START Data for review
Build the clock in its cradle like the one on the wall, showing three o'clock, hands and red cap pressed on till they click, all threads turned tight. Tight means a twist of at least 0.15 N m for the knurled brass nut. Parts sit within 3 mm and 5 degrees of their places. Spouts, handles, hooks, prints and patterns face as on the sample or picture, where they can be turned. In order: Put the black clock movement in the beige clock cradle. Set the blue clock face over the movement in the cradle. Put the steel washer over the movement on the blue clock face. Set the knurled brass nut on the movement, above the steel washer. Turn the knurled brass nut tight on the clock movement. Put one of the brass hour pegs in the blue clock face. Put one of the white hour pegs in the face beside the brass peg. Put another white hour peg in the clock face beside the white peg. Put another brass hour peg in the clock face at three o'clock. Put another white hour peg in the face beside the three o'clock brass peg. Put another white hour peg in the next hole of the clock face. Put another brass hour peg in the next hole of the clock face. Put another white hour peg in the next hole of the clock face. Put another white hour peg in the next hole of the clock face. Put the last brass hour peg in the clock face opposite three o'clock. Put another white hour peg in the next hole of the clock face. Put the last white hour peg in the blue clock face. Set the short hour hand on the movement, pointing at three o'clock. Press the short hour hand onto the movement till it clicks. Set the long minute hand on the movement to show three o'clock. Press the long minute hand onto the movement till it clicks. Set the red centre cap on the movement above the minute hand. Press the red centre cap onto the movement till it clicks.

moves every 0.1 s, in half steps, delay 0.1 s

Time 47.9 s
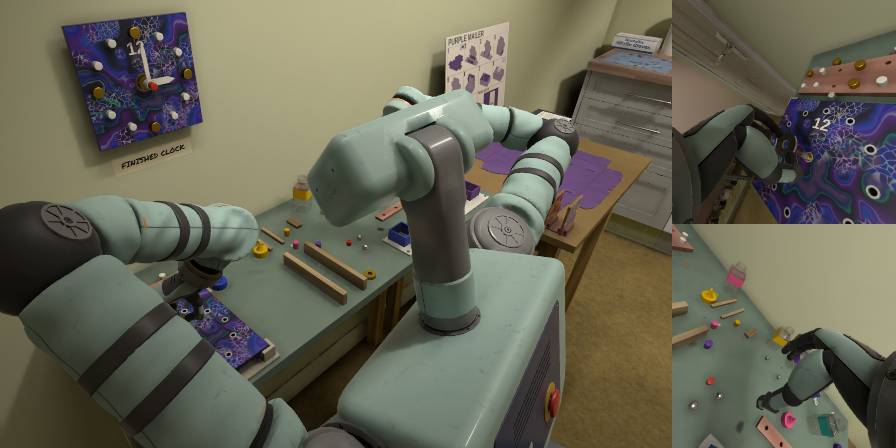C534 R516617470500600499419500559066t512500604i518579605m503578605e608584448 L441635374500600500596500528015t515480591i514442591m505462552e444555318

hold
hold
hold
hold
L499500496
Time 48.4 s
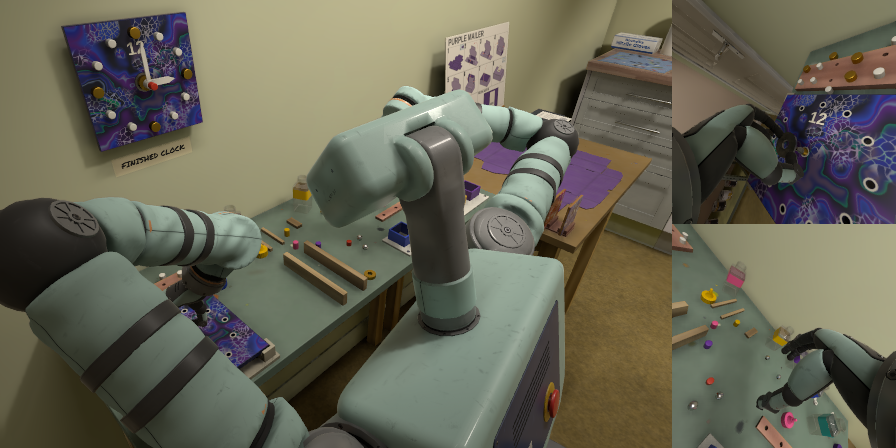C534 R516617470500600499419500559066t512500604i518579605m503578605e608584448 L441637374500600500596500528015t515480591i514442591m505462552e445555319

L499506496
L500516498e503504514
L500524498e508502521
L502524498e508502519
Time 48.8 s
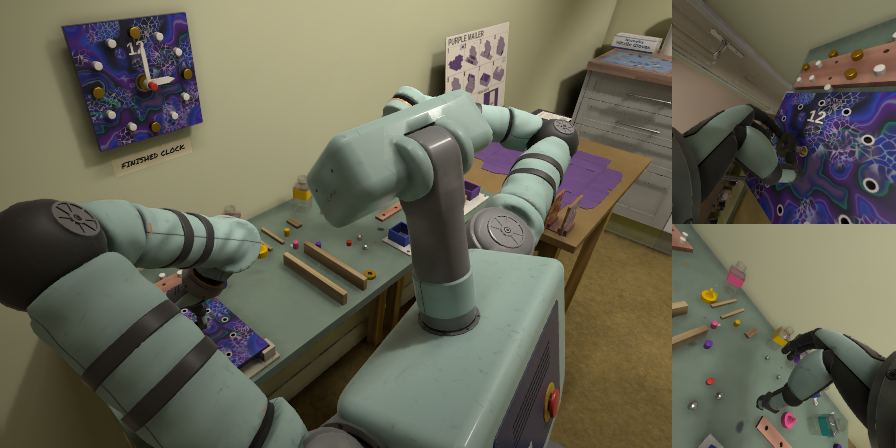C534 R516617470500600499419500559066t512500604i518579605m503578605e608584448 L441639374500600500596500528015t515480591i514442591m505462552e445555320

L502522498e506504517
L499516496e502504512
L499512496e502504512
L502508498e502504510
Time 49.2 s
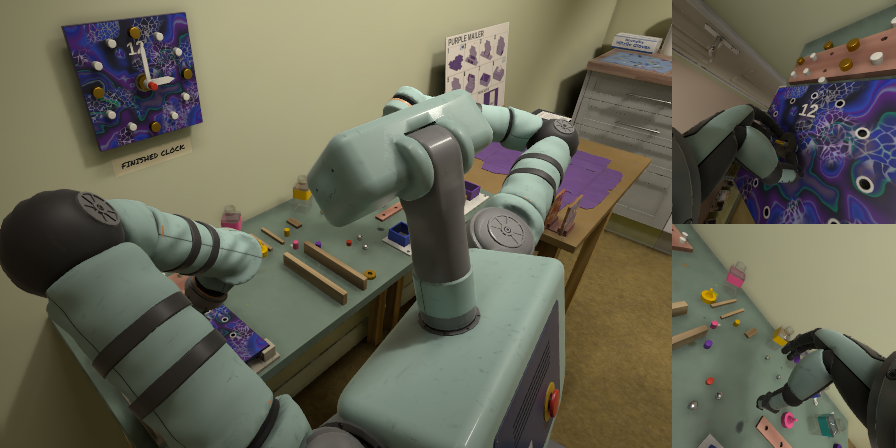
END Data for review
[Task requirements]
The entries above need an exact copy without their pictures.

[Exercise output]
Build the clock in its cradle like the one on the wall, showing three o'clock, hands and red cap pressed on till they click, all threads turned tight. Tight means a twist of at least 0.15 N m for the knurled brass nut. Parts sit within 3 mm and 5 degrees of their places. Spouts, handles, hooks, prints and patterns face as on the sample or picture, where they can be turned. In order: Put the black clock movement in the beige clock cradle. Set the blue clock face over the movement in the cradle. Put the steel washer over the movement on the blue clock face. Set the knurled brass nut on the movement, above the steel washer. Turn the knurled brass nut tight on the clock movement. Put one of the brass hour pegs in the blue clock face. Put one of the white hour pegs in the face beside the brass peg. Put another white hour peg in the clock face beside the white peg. Put another brass hour peg in the clock face at three o'clock. Put another white hour peg in the face beside the three o'clock brass peg. Put another white hour peg in the next hole of the clock face. Put another brass hour peg in the next hole of the clock face. Put another white hour peg in the next hole of the clock face. Put another white hour peg in the next hole of the clock face. Put the last brass hour peg in the clock face opposite three o'clock. Put another white hour peg in the next hole of the clock face. Put the last white hour peg in the blue clock face. Set the short hour hand on the movement, pointing at three o'clock. Press the short hour hand onto the movement till it clicks. Set the long minute hand on the movement to show three o'clock. Press the long minute hand onto the movement till it clicks. Set the red centre cap on the movement above the minute hand. Press the red centre cap onto the movement till it clicks.

moves every 0.1 s, in half steps, delay 0.1 s

Time 47.9 s
C534 R516617470500600499419500559066t512500604i518579605m503578605e608584448 L441635374500600500596500528015t515480591i514442591m505462552e444555318

hold
hold
hold
hold
L499500496
Time 48.4 s
C534 R516617470500600499419500559066t512500604i518579605m503578605e608584448 L441637374500600500596500528015t515480591i514442591m505462552e445555319

L499506496
L500516498e503504514
L500524498e508502521
L502524498e508502519
Time 48.8 s
C534 R516617470500600499419500559066t512500604i518579605m503578605e608584448 L441639374500600500596500528015t515480591i514442591m505462552e445555320

L502522498e506504517
L499516496e502504512
L499512496e502504512
L502508498e502504510
Time 49.2 s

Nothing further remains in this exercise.